Cloud energy storage double-layer optimization control method for competitive condition generation type countermeasure network

Technical Field

The invention belongs to the field of optimal control and operation of power systems, and relates to an optimal control method based on an artificial intelligence technology, which is suitable for double-layer optimal control of cloud energy storage of a power system.

Background

The reduction in the price of stored energy makes possible the large-scale use of stored energy. However, distributed energy storage is still expensive for the consumer. In order to meet consumer demand, a cloud energy storage based on shared energy storage technology is proposed.

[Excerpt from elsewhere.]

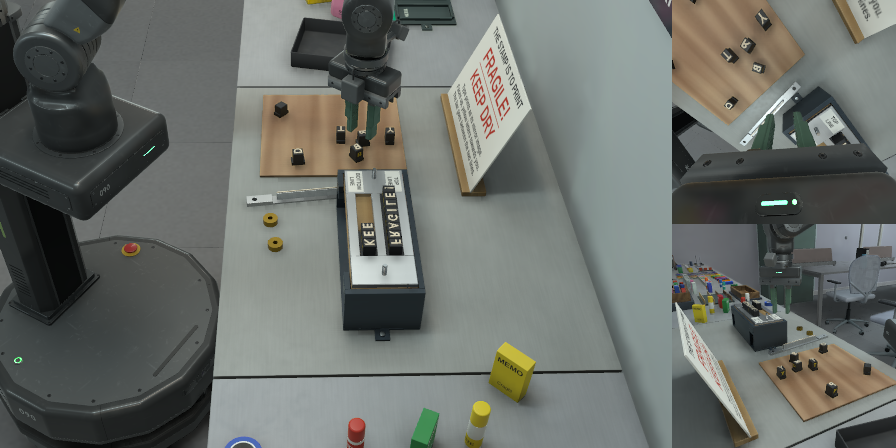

The generative antagonism network in artificial intelligence technology is one of the main methods for learning generative models in complex data. The generated countermeasure network not only can learn the distribution of the real samples, but also has strong prediction capability. The generation type countermeasure network is widely applied to the fields of image generation, text generation and voice generation. The generated countermeasure network is sometimes difficult to train. If the data distribution and the generated distribution do not substantially overlap, the generator gradient may point in more or less random directions, even causing problems with gradient disappearance and model collapse.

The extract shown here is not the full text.